Roses rouges et piments verts: un introuvable drôlement corsé avec Danielle Darrieux (1973) (Rubrique cinéma)

Danielle Darrieux, la jeune femme moderne du cinéma français des années 30

(Rubrique: cinéma)

LUC DARDENNE, CINÉASTE ET PHILOSOPHE  (rubrique cinéma)

PATRICK MODIANO ET LE CINÉMA

(rubrique Cinéma)

Les Rencontres philosophiques 2017 : pari réussi !

 

A l’heure où se conclut cette nouvelle année philosophique en principauté, le bilan est plus que concluant. Qui aurait cru il y a seulement deux ans que Monaco deviendrait un haut lieu de réflexion où les penseurs contemporains les plus réputés et respectés auraient plaisir à se rencontrer dans une moderne agora, ouverte à tous les curieux ? Ce fut le pari de Charlotte Casiraghi lorsqu’elle proposa à son ancien professeur de philosophie Robert Maggiori de l’accompagner dans cette audacieuse entreprise. Défi remporté haut la main.

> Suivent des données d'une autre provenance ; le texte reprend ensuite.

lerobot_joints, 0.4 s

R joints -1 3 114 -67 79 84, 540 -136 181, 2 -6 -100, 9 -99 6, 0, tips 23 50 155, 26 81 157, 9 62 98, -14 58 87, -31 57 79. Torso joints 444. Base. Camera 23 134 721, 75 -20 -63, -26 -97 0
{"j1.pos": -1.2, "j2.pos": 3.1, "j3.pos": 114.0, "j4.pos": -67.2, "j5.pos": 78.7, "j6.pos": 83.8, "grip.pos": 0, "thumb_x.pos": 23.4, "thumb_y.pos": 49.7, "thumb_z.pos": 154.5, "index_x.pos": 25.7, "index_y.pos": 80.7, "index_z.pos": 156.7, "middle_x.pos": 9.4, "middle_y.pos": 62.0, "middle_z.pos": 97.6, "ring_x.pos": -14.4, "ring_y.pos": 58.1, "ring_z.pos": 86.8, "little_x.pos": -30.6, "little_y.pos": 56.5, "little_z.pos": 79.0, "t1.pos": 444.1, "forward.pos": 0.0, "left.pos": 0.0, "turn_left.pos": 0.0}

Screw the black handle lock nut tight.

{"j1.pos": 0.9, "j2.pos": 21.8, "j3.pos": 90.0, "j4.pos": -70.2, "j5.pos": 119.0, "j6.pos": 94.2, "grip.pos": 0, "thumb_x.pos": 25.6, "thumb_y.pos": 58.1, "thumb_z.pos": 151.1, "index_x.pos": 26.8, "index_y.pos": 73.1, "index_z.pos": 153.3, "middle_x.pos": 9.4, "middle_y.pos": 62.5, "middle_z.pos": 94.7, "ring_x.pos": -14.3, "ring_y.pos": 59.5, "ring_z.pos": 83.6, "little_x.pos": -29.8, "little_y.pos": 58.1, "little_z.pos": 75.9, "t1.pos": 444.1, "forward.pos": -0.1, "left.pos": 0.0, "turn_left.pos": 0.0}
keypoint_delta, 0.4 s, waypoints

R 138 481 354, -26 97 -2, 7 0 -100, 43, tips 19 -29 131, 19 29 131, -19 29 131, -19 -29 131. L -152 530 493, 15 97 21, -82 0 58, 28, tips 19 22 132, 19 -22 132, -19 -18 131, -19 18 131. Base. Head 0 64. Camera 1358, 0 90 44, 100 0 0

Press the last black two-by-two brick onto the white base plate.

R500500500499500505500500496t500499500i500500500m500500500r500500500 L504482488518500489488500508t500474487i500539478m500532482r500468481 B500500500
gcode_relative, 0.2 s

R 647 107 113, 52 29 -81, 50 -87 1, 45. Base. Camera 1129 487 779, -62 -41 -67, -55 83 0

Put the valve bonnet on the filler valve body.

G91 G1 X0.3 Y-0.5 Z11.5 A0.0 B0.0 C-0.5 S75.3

Chaque mois, d’octobre à avril, des penseurs tels que Jean-Luc Marion, Georges Vigarello, Catherine Millet ou Philippe Liotard ont planché sur la question du corps, tandis que des spectacles de danse accompagnèrent la réflexion en offrant une bienvenue incarnation aux idées échangées. Les 7 et 8 juin, le colloque désormais annuel s’est lui penché sur le thème de la conversation et ses avatars, avec des figures aussi diverses que la rabbin Delphine Horvilleur, la philosophe Barbara Cassin, ou encore le linguiste Claude Hagège. Une table-ronde animée par Elisabeth Quin termina le colloque, durant lequel l’ethnopsychiatre Tobie Nathan régala nos oreilles en mettant en évidence la manière dont la conversation est une manière de « passer le temps » qui crée « de l’amitié » et « produit de la volupté sociale. » Ce fut alors l’heure de décerner les prix. Il fut rappelé qu’il n’existe ni prix Nobel, ni médaille Fields de philosophie, ce qui ne donne que … plus de prix à cette récompense offerte par la principauté : Jean-Claude Milner s’est vu décerné le prix pour l’ensemble de son œuvre, Emanuele Coccia le prix pour son livre La Vie des plantes, et enfin les Éditions de l’Eclat ont été saluées pour leur audace.

Charlotte Casiraghi, visiblement émue, a redit tout son engagement et son bonheur de poursuivre l’aventure, quand Robert Maggiori a souligné l’exceptionnel laboratoire moderne de production de pensée qu’est devenu Monaco, concluant par ces mots: « La philosophie n’est pas triste ! »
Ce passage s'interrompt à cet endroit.